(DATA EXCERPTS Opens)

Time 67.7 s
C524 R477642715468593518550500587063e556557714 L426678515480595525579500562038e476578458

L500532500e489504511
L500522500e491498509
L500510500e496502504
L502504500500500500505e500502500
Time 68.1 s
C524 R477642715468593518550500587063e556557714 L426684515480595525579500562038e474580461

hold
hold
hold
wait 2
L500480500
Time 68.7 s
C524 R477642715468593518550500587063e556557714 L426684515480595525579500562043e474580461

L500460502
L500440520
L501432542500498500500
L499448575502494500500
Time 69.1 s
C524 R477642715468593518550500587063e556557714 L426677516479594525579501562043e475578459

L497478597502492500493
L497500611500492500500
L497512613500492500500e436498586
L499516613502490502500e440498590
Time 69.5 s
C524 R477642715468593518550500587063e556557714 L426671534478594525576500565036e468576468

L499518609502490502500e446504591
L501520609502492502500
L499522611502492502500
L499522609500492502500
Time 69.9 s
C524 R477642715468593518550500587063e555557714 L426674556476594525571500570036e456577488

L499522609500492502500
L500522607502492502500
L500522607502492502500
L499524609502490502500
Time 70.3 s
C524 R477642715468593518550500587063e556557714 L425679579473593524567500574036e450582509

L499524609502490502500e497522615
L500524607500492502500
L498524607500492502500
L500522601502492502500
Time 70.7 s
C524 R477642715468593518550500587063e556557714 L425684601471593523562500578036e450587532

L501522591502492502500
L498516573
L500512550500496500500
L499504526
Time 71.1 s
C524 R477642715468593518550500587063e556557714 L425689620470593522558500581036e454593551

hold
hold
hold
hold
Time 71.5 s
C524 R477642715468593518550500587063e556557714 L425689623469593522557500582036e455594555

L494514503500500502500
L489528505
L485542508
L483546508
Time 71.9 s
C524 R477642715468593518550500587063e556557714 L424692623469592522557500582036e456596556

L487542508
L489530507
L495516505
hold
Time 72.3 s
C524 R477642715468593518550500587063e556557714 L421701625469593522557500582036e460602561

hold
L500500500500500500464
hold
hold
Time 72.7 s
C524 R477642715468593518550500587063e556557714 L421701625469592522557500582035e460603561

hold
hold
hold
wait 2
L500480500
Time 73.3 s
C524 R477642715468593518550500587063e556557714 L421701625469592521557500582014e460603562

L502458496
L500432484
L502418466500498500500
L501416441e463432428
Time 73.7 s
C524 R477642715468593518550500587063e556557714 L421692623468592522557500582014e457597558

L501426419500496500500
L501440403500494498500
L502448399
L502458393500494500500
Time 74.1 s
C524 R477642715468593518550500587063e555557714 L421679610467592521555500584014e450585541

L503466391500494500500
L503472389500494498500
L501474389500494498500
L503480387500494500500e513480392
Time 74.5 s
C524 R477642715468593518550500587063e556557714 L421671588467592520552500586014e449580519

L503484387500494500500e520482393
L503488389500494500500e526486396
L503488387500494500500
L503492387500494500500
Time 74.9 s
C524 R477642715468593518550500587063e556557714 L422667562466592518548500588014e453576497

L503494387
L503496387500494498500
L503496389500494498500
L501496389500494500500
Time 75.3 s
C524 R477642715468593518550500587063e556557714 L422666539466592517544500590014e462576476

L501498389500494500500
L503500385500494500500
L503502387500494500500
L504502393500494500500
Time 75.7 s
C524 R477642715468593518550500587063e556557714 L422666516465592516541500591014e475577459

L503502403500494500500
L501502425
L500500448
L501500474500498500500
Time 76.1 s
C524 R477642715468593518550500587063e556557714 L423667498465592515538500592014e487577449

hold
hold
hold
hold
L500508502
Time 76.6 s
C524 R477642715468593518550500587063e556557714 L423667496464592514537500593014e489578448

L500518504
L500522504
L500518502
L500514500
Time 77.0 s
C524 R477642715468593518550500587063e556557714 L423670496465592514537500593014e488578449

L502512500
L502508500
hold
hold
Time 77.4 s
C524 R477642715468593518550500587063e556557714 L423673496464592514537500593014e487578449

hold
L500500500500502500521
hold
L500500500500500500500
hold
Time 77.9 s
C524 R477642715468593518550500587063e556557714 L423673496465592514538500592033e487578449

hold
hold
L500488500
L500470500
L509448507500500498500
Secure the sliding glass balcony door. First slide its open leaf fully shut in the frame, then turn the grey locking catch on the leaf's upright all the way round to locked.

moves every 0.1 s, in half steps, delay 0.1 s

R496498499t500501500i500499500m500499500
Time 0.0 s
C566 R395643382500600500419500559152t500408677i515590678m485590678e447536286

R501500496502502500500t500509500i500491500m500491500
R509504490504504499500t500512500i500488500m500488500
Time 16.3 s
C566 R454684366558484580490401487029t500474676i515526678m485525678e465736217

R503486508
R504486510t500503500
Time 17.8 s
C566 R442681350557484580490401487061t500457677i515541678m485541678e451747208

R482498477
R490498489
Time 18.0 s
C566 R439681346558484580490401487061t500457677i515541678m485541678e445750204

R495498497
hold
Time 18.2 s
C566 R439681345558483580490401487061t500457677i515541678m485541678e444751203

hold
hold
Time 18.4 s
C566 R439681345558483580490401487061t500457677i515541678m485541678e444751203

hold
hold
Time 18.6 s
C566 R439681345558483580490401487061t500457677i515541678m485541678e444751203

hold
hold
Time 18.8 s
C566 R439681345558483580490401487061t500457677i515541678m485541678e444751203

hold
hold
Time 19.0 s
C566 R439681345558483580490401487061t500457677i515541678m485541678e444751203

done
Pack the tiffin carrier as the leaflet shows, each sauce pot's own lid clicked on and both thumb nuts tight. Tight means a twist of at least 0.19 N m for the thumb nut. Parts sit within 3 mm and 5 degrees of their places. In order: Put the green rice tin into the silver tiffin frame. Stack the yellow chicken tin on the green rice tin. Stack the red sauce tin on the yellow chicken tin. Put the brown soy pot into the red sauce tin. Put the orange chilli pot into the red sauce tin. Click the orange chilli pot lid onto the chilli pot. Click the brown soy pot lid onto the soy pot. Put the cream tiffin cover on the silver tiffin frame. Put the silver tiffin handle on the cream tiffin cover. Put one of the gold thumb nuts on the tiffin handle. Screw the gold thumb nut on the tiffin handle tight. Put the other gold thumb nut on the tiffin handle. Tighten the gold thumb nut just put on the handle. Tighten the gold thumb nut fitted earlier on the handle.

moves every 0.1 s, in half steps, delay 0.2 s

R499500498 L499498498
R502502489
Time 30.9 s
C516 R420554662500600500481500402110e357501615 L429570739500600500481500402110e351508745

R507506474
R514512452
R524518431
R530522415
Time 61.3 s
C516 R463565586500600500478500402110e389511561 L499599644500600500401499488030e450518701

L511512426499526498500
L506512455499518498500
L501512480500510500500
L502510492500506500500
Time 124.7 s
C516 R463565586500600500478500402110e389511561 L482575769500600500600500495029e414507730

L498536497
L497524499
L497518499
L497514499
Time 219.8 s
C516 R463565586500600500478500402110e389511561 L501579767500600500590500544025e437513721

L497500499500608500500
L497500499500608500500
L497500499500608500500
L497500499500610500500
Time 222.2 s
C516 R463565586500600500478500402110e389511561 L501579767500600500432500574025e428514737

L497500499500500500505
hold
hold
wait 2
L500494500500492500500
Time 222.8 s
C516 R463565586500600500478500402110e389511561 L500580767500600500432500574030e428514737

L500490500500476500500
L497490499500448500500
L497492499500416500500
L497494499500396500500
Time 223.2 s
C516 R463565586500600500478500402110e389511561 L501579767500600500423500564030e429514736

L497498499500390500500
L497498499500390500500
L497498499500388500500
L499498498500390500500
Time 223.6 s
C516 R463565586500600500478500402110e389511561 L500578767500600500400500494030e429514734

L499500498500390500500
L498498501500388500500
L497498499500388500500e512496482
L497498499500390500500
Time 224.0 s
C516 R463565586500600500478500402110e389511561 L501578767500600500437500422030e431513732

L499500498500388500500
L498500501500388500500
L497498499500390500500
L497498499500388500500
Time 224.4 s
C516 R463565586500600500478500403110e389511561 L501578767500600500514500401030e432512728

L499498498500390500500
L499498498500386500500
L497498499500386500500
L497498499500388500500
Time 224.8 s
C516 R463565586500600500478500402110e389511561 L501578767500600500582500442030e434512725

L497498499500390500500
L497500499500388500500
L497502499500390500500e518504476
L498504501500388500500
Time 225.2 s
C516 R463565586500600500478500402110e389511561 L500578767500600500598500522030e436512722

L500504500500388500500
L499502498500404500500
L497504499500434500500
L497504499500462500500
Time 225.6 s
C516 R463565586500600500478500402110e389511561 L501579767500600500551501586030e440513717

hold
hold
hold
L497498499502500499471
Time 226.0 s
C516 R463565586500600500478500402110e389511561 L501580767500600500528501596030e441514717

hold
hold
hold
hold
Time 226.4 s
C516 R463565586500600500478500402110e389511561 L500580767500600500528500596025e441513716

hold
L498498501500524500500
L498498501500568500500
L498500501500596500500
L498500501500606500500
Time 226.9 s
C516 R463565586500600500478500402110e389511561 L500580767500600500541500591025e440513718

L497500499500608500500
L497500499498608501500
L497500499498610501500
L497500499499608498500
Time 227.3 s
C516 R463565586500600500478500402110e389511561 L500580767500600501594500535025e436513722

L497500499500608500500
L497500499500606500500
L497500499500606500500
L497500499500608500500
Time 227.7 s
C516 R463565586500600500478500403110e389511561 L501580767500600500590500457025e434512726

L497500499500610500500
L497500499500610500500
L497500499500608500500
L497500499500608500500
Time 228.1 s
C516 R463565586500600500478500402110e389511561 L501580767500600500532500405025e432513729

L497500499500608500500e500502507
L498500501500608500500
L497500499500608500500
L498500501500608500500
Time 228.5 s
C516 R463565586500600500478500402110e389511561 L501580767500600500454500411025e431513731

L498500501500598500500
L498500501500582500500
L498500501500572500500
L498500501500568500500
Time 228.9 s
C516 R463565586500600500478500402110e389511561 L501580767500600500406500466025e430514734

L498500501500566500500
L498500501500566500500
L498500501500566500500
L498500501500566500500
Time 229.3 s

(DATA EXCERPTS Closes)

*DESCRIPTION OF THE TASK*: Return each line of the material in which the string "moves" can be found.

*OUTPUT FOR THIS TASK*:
moves every 0.1 s, in half steps, delay 0.1 s
moves every 0.1 s, in half steps, delay 0.2 s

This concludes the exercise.